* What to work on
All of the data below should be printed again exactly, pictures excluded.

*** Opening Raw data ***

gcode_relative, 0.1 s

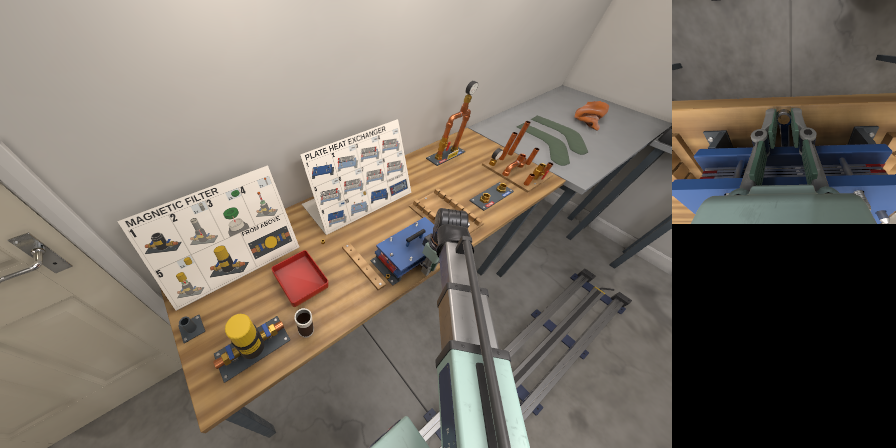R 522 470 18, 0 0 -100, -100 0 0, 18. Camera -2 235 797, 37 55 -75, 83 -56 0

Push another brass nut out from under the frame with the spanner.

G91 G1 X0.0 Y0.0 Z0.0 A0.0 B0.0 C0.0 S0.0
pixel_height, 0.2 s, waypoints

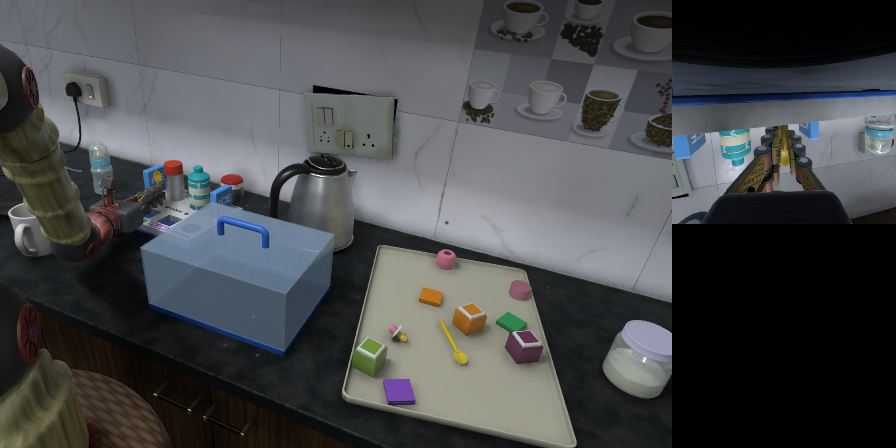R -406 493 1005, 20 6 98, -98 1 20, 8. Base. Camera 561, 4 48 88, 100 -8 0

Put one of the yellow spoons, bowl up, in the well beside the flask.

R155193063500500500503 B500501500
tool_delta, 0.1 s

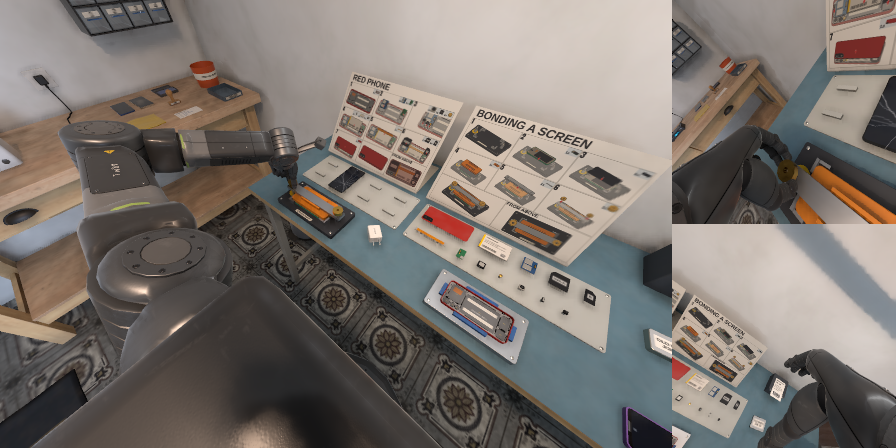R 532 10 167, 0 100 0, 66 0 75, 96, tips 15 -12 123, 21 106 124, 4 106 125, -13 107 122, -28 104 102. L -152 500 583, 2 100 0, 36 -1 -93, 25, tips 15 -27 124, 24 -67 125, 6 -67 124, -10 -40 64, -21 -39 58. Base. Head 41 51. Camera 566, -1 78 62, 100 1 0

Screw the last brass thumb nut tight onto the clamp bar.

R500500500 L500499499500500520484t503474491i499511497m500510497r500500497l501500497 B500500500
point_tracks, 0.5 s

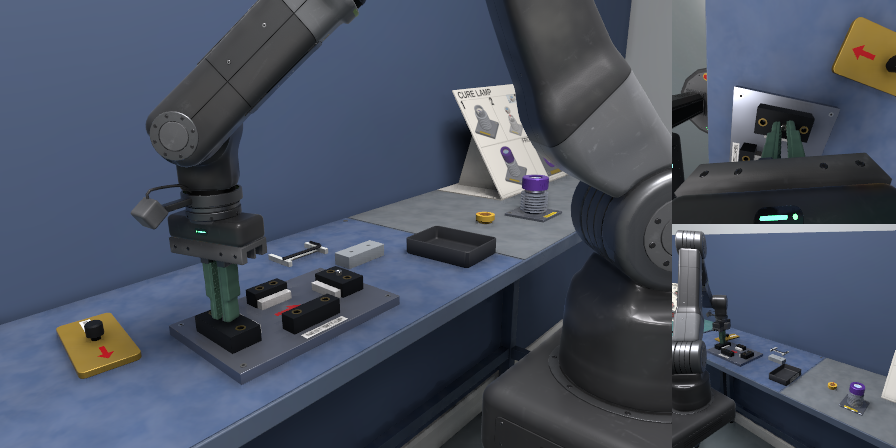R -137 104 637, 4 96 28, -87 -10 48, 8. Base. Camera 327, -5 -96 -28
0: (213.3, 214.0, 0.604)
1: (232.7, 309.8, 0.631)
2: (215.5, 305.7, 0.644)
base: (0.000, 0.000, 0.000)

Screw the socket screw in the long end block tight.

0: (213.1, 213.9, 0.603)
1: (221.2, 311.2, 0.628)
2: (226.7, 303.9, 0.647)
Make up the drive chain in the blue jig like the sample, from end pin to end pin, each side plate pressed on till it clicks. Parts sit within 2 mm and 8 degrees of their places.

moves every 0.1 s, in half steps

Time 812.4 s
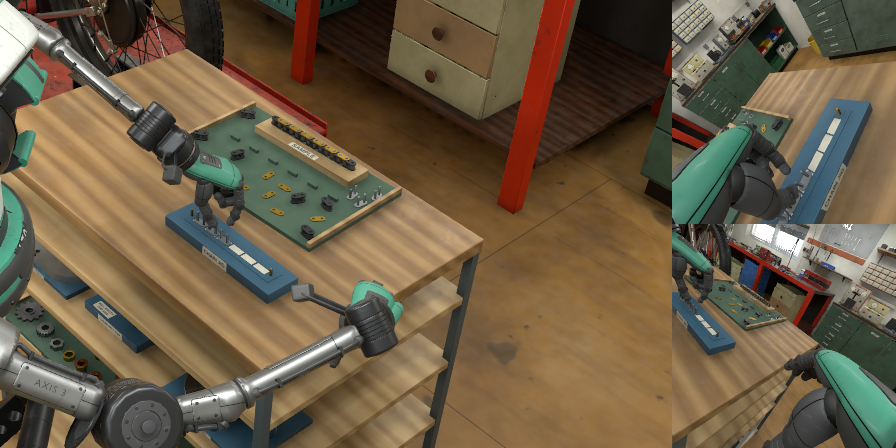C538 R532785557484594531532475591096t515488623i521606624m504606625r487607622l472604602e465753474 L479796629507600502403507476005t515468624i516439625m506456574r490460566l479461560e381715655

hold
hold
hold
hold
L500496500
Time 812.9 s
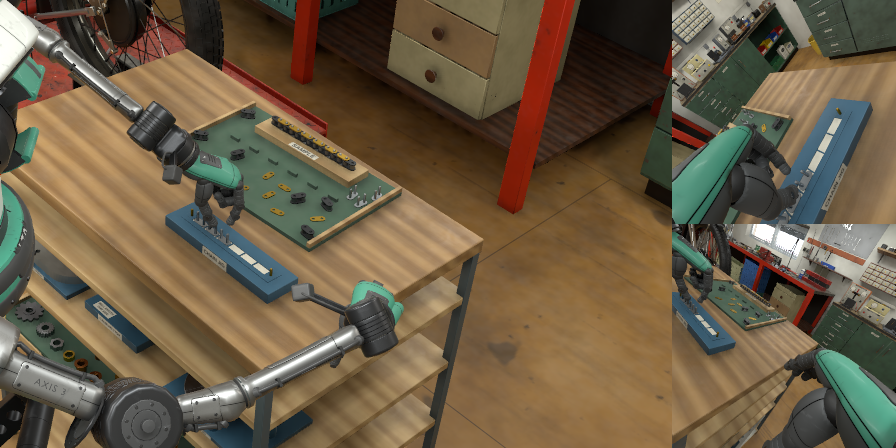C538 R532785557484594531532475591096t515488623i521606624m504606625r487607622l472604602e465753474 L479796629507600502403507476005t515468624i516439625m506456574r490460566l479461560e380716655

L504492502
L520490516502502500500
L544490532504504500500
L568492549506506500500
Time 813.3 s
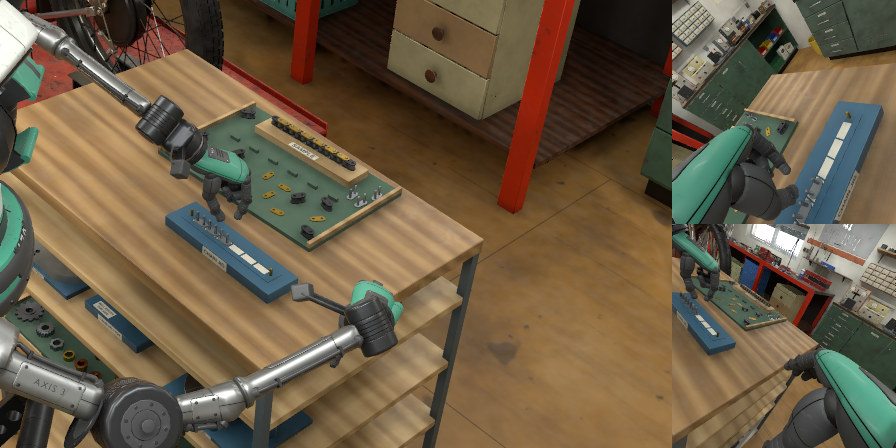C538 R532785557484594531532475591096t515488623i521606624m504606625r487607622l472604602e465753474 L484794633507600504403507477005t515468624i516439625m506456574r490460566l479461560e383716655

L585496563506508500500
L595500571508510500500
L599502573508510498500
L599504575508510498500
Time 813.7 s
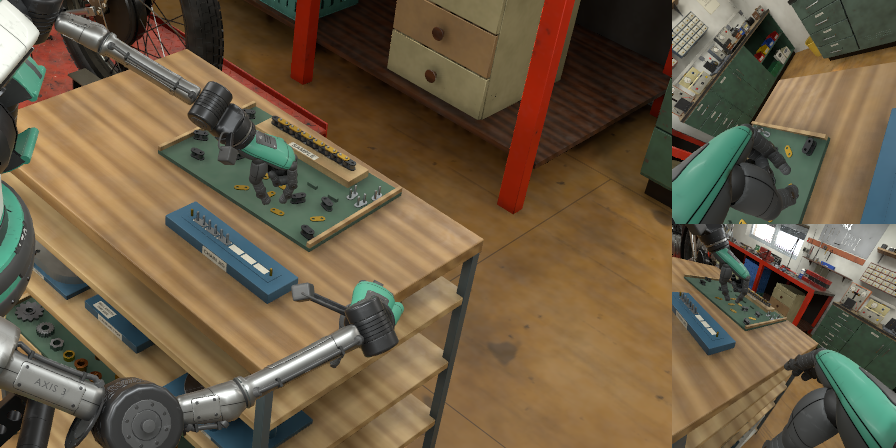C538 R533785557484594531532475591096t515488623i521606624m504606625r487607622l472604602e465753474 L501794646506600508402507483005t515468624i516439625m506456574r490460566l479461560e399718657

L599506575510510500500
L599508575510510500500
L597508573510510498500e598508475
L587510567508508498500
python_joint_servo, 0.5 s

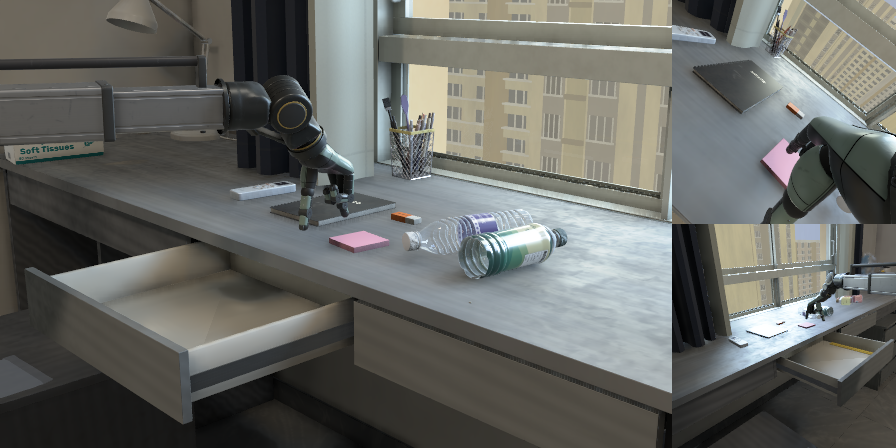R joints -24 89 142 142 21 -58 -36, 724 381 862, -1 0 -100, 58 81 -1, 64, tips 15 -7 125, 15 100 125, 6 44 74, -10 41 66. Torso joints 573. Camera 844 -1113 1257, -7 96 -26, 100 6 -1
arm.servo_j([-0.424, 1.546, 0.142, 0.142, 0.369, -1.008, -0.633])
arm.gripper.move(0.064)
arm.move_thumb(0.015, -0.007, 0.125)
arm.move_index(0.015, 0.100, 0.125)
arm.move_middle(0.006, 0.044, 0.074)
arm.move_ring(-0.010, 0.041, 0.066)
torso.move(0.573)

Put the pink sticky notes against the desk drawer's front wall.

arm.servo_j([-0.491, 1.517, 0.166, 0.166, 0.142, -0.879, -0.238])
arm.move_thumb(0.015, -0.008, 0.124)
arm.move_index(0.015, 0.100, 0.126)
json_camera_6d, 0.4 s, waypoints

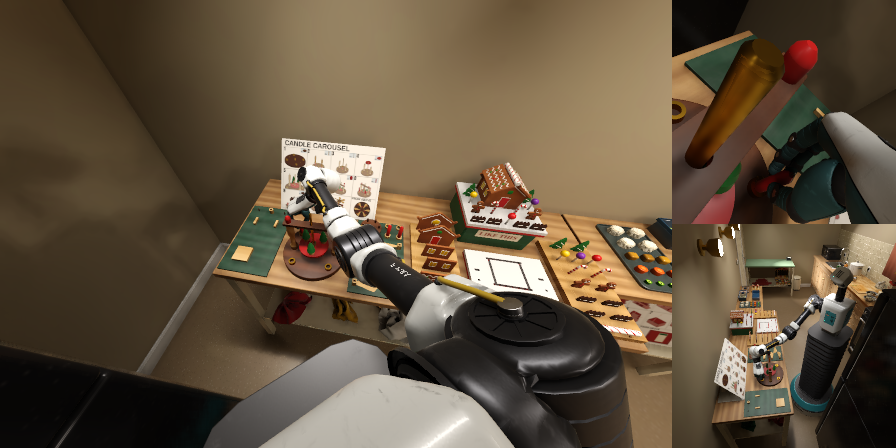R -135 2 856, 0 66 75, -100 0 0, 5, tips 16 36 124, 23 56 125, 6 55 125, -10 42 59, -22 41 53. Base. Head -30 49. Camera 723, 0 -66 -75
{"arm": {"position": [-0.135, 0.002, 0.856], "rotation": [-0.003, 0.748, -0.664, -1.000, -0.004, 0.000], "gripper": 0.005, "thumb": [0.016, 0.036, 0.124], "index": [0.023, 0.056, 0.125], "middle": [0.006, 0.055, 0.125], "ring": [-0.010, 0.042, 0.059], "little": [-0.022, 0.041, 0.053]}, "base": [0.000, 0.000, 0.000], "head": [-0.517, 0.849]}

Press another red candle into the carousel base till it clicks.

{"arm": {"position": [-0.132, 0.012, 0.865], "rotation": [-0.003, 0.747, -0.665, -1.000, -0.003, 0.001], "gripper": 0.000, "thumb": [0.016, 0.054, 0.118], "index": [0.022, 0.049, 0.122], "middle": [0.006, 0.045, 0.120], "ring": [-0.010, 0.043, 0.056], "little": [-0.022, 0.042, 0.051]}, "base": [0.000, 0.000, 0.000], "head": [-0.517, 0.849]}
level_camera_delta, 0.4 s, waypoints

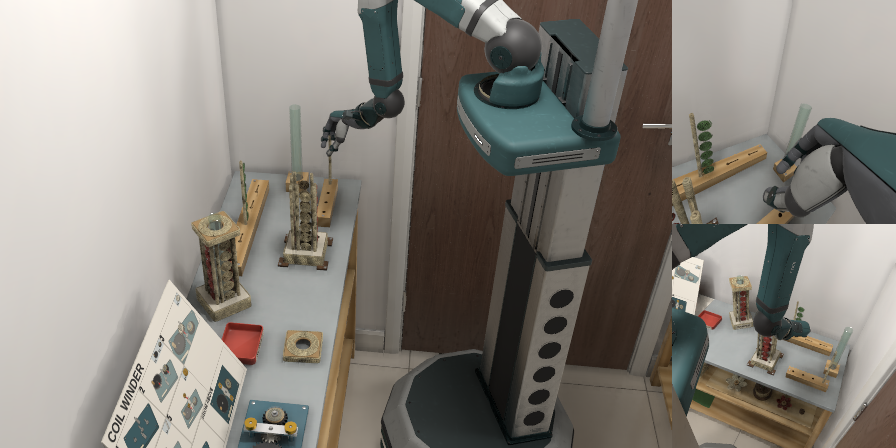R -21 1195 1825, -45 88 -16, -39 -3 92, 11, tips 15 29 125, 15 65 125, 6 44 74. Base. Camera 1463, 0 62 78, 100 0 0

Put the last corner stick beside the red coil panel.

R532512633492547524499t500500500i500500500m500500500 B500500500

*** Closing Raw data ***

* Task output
gcode_relative, 0.1 s

R 522 470 18, 0 0 -100, -100 0 0, 18. Camera -2 235 797, 37 55 -75, 83 -56 0

Push another brass nut out from under the frame with the spanner.

G91 G1 X0.0 Y0.0 Z0.0 A0.0 B0.0 C0.0 S0.0
pixel_height, 0.2 s, waypoints

R -406 493 1005, 20 6 98, -98 1 20, 8. Base. Camera 561, 4 48 88, 100 -8 0

Put one of the yellow spoons, bowl up, in the well beside the flask.

R155193063500500500503 B500501500
tool_delta, 0.1 s

R 532 10 167, 0 100 0, 66 0 75, 96, tips 15 -12 123, 21 106 124, 4 106 125, -13 107 122, -28 104 102. L -152 500 583, 2 100 0, 36 -1 -93, 25, tips 15 -27 124, 24 -67 125, 6 -67 124, -10 -40 64, -21 -39 58. Base. Head 41 51. Camera 566, -1 78 62, 100 1 0

Screw the last brass thumb nut tight onto the clamp bar.

R500500500 L500499499500500520484t503474491i499511497m500510497r500500497l501500497 B500500500
point_tracks, 0.5 s

R -137 104 637, 4 96 28, -87 -10 48, 8. Base. Camera 327, -5 -96 -28
0: (213.3, 214.0, 0.604)
1: (232.7, 309.8, 0.631)
2: (215.5, 305.7, 0.644)
base: (0.000, 0.000, 0.000)

Screw the socket screw in the long end block tight.

0: (213.1, 213.9, 0.603)
1: (221.2, 311.2, 0.628)
2: (226.7, 303.9, 0.647)
Make up the drive chain in the blue jig like the sample, from end pin to end pin, each side plate pressed on till it clicks. Parts sit within 2 mm and 8 degrees of their places.

moves every 0.1 s, in half steps

Time 812.4 s
C538 R532785557484594531532475591096t515488623i521606624m504606625r487607622l472604602e465753474 L479796629507600502403507476005t515468624i516439625m506456574r490460566l479461560e381715655

hold
hold
hold
hold
L500496500
Time 812.9 s
C538 R532785557484594531532475591096t515488623i521606624m504606625r487607622l472604602e465753474 L479796629507600502403507476005t515468624i516439625m506456574r490460566l479461560e380716655

L504492502
L520490516502502500500
L544490532504504500500
L568492549506506500500
Time 813.3 s
C538 R532785557484594531532475591096t515488623i521606624m504606625r487607622l472604602e465753474 L484794633507600504403507477005t515468624i516439625m506456574r490460566l479461560e383716655

L585496563506508500500
L595500571508510500500
L599502573508510498500
L599504575508510498500
Time 813.7 s
C538 R533785557484594531532475591096t515488623i521606624m504606625r487607622l472604602e465753474 L501794646506600508402507483005t515468624i516439625m506456574r490460566l479461560e399718657

L599506575510510500500
L599508575510510500500
L597508573510510498500e598508475
L587510567508508498500
python_joint_servo, 0.5 s

R joints -24 89 142 142 21 -58 -36, 724 381 862, -1 0 -100, 58 81 -1, 64, tips 15 -7 125, 15 100 125, 6 44 74, -10 41 66. Torso joints 573. Camera 844 -1113 1257, -7 96 -26, 100 6 -1
arm.servo_j([-0.424, 1.546, 0.142, 0.142, 0.369, -1.008, -0.633])
arm.gripper.move(0.064)
arm.move_thumb(0.015, -0.007, 0.125)
arm.move_index(0.015, 0.100, 0.125)
arm.move_middle(0.006, 0.044, 0.074)
arm.move_ring(-0.010, 0.041, 0.066)
torso.move(0.573)

Put the pink sticky notes against the desk drawer's front wall.

arm.servo_j([-0.491, 1.517, 0.166, 0.166, 0.142, -0.879, -0.238])
arm.move_thumb(0.015, -0.008, 0.124)
arm.move_index(0.015, 0.100, 0.126)
json_camera_6d, 0.4 s, waypoints

R -135 2 856, 0 66 75, -100 0 0, 5, tips 16 36 124, 23 56 125, 6 55 125, -10 42 59, -22 41 53. Base. Head -30 49. Camera 723, 0 -66 -75
{"arm": {"position": [-0.135, 0.002, 0.856], "rotation": [-0.003, 0.748, -0.664, -1.000, -0.004, 0.000], "gripper": 0.005, "thumb": [0.016, 0.036, 0.124], "index": [0.023, 0.056, 0.125], "middle": [0.006, 0.055, 0.125], "ring": [-0.010, 0.042, 0.059], "little": [-0.022, 0.041, 0.053]}, "base": [0.000, 0.000, 0.000], "head": [-0.517, 0.849]}

Press another red candle into the carousel base till it clicks.

{"arm": {"position": [-0.132, 0.012, 0.865], "rotation": [-0.003, 0.747, -0.665, -1.000, -0.003, 0.001], "gripper": 0.000, "thumb": [0.016, 0.054, 0.118], "index": [0.022, 0.049, 0.122], "middle": [0.006, 0.045, 0.120], "ring": [-0.010, 0.043, 0.056], "little": [-0.022, 0.042, 0.051]}, "base": [0.000, 0.000, 0.000], "head": [-0.517, 0.849]}
level_camera_delta, 0.4 s, waypoints

R -21 1195 1825, -45 88 -16, -39 -3 92, 11, tips 15 29 125, 15 65 125, 6 44 74. Base. Camera 1463, 0 62 78, 100 0 0

Put the last corner stick beside the red coil panel.

R532512633492547524499t500500500i500500500m500500500 B500500500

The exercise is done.